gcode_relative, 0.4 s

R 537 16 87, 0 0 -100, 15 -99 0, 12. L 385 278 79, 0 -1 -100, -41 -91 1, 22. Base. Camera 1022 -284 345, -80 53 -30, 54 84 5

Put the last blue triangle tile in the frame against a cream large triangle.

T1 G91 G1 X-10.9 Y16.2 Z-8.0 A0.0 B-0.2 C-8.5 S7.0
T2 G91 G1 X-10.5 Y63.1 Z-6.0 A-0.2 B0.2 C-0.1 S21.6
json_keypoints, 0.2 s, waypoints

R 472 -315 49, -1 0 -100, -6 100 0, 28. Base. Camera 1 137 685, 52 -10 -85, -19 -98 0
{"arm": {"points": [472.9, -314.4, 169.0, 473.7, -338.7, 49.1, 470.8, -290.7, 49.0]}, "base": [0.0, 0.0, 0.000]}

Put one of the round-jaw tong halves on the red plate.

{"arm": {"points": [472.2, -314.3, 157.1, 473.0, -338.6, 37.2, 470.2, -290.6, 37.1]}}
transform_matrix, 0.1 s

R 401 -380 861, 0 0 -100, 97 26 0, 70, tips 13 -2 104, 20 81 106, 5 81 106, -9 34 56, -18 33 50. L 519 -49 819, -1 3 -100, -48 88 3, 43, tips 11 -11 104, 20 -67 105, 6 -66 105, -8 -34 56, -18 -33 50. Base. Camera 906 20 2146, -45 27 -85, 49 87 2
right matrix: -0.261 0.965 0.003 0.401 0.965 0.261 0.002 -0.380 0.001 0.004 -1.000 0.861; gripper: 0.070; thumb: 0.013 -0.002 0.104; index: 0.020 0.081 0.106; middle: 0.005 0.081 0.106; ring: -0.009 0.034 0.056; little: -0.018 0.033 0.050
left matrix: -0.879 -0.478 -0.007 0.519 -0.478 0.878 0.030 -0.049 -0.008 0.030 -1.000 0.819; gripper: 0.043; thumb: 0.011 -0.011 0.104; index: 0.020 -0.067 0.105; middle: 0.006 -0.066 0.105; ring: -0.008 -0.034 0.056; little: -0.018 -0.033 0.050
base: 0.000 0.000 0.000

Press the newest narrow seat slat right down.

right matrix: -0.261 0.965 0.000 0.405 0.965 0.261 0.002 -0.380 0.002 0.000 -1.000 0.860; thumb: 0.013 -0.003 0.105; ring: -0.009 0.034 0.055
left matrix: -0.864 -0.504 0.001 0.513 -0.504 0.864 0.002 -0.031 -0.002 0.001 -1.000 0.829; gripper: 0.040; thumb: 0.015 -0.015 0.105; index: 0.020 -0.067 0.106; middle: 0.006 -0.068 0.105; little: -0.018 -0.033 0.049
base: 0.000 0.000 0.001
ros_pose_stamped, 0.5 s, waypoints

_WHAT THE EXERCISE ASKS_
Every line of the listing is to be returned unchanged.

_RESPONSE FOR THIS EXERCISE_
gcode_relative, 0.4 s

R 537 16 87, 0 0 -100, 15 -99 0, 12. L 385 278 79, 0 -1 -100, -41 -91 1, 22. Base. Camera 1022 -284 345, -80 53 -30, 54 84 5

Put the last blue triangle tile in the frame against a cream large triangle.

T1 G91 G1 X-10.9 Y16.2 Z-8.0 A0.0 B-0.2 C-8.5 S7.0
T2 G91 G1 X-10.5 Y63.1 Z-6.0 A-0.2 B0.2 C-0.1 S21.6
json_keypoints, 0.2 s, waypoints

R 472 -315 49, -1 0 -100, -6 100 0, 28. Base. Camera 1 137 685, 52 -10 -85, -19 -98 0
{"arm": {"points": [472.9, -314.4, 169.0, 473.7, -338.7, 49.1, 470.8, -290.7, 49.0]}, "base": [0.0, 0.0, 0.000]}

Put one of the round-jaw tong halves on the red plate.

{"arm": {"points": [472.2, -314.3, 157.1, 473.0, -338.6, 37.2, 470.2, -290.6, 37.1]}}
transform_matrix, 0.1 s

R 401 -380 861, 0 0 -100, 97 26 0, 70, tips 13 -2 104, 20 81 106, 5 81 106, -9 34 56, -18 33 50. L 519 -49 819, -1 3 -100, -48 88 3, 43, tips 11 -11 104, 20 -67 105, 6 -66 105, -8 -34 56, -18 -33 50. Base. Camera 906 20 2146, -45 27 -85, 49 87 2
right matrix: -0.261 0.965 0.003 0.401 0.965 0.261 0.002 -0.380 0.001 0.004 -1.000 0.861; gripper: 0.070; thumb: 0.013 -0.002 0.104; index: 0.020 0.081 0.106; middle: 0.005 0.081 0.106; ring: -0.009 0.034 0.056; little: -0.018 0.033 0.050
left matrix: -0.879 -0.478 -0.007 0.519 -0.478 0.878 0.030 -0.049 -0.008 0.030 -1.000 0.819; gripper: 0.043; thumb: 0.011 -0.011 0.104; index: 0.020 -0.067 0.105; middle: 0.006 -0.066 0.105; ring: -0.008 -0.034 0.056; little: -0.018 -0.033 0.050
base: 0.000 0.000 0.000

Press the newest narrow seat slat right down.

right matrix: -0.261 0.965 0.000 0.405 0.965 0.261 0.002 -0.380 0.002 0.000 -1.000 0.860; thumb: 0.013 -0.003 0.105; ring: -0.009 0.034 0.055
left matrix: -0.864 -0.504 0.001 0.513 -0.504 0.864 0.002 -0.031 -0.002 0.001 -1.000 0.829; gripper: 0.040; thumb: 0.015 -0.015 0.105; index: 0.020 -0.067 0.106; middle: 0.006 -0.068 0.105; little: -0.018 -0.033 0.049
base: 0.000 0.000 0.001
ros_pose_stamped, 0.5 s, waypoints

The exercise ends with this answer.